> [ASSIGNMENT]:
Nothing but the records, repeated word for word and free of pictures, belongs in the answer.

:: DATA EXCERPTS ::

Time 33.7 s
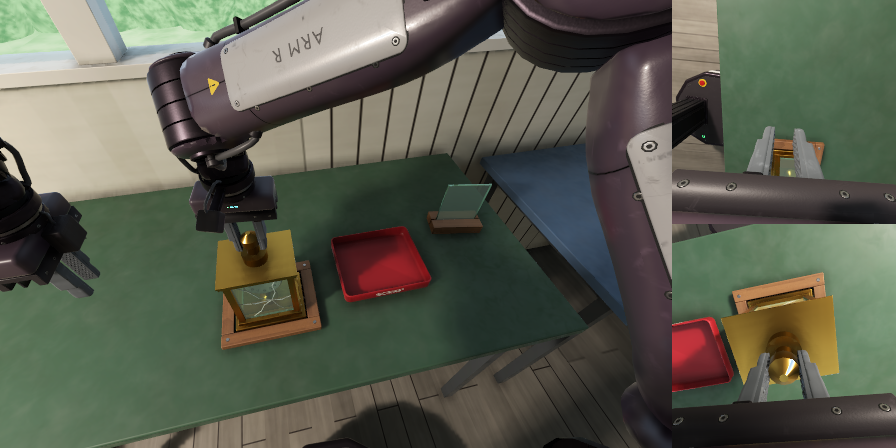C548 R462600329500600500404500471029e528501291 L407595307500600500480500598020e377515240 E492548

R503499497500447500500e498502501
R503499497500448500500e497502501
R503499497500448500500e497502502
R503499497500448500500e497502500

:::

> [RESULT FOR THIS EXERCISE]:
Time 33.7 s
C548 R462600329500600500404500471029e528501291 L407595307500600500480500598020e377515240 E492548

R503499497500447500500e498502501
R503499497500448500500e497502501
R503499497500448500500e497502502
R503499497500448500500e497502500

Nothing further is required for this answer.